For those who might deal with chemical reaction files and require a reader node, the Erlwood extensions offers a suitable one, though with at least two (for me) major drawbacks.
I addressed the following via a Python script:

  • Erlwood node doesn’t exist (yet) for Knime V4.3.x
  • It bugs out if you have RDF files with missing structures.
    The latter can happen e.g. for rdf exports from Scifinder or Reaxys.

See here on the KnimeHub:

This mini-workflow reads any number of RDF files, checks for the missing portions and fixes it (by simply elimination that record). In addition, a csv file is created with the structure converted to SMILES.
The main/important portion lies within the single Python node.

If you have worked with Reaxys or Scifinder RDF imports you will know that the number of resulting columns will differ. The same goes for the resulting csv files, even for the number of structure columns.

The Python script uses as little imports as possible, though it does require RDKIT in your Python installation. It is independent of the Knime Versions 4.x. Not tested in earlier 3.x Versions.

There is certainly room for improvement in the parsing or output, but it goes a long way.
Hope it helps the one or other person as well.

7 Likes

Hallo @docminus2,

Thanks for sharing this with the KNIME community. Definitely very helpful!

Cheers,
Janina

I have updated the script (and the description).
Major change is the inclusion of minimal sanitization of molecules else the module crashes in case of faulty molecules smiles.
(I would update my original post, but it seems it isn’t possible anymore)

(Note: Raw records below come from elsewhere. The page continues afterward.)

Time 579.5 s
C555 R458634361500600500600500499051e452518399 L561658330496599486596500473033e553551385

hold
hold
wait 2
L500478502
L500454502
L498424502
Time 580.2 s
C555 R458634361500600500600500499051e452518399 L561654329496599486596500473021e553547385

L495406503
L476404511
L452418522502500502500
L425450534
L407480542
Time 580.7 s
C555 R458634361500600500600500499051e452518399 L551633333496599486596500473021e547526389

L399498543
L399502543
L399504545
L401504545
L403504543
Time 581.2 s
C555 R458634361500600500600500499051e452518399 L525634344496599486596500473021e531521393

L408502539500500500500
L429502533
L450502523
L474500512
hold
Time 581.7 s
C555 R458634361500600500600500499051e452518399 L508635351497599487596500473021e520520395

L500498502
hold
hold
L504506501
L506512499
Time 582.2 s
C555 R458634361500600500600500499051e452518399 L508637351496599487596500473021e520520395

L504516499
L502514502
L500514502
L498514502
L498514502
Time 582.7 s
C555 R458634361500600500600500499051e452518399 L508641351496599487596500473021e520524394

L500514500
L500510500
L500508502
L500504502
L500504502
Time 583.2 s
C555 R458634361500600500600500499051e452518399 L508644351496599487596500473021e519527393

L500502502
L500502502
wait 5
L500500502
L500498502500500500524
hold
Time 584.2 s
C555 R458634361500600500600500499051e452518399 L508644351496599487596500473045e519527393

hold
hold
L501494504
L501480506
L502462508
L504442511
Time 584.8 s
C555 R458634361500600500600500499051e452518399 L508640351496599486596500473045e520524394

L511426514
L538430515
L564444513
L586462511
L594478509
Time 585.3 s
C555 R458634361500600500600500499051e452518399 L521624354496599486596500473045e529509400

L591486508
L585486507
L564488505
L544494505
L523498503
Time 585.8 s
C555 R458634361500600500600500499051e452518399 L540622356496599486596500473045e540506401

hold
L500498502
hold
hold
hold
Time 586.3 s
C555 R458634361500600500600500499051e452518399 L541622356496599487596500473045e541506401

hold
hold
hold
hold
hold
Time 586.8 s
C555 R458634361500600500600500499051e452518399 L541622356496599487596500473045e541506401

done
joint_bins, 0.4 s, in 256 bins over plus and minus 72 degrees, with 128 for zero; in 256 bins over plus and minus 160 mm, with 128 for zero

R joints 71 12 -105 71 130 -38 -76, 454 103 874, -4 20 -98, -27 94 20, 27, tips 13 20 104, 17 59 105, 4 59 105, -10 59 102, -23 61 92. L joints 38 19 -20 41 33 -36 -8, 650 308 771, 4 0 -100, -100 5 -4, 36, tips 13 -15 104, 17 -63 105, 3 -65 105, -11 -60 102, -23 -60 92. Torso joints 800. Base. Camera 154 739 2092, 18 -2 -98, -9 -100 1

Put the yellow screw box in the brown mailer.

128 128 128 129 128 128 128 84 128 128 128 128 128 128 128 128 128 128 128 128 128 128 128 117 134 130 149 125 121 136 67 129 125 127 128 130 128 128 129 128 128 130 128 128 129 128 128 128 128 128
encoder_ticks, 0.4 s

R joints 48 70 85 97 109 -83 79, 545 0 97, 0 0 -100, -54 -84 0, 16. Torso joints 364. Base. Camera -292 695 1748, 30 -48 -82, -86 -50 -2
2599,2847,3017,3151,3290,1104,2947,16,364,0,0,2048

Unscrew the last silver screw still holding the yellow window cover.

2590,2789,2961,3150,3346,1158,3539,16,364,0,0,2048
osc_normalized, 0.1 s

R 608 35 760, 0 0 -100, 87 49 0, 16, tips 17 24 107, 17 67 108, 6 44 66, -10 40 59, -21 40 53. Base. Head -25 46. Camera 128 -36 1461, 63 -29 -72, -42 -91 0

Hello - I have updated this workflow today - it contains a prefilter that will check for existing “_fixed” files and removes them so you don’t end up with “_fixed_fixed” etc should you run it multiple times on the same folder.
There is now also support for RDF files stemming from ICSynth.

1 Like

And another update: some ambiguity in the python code description had to be fixed, plus some additional stuff, as well as support for Infochem Spresi RDF files.

1 Like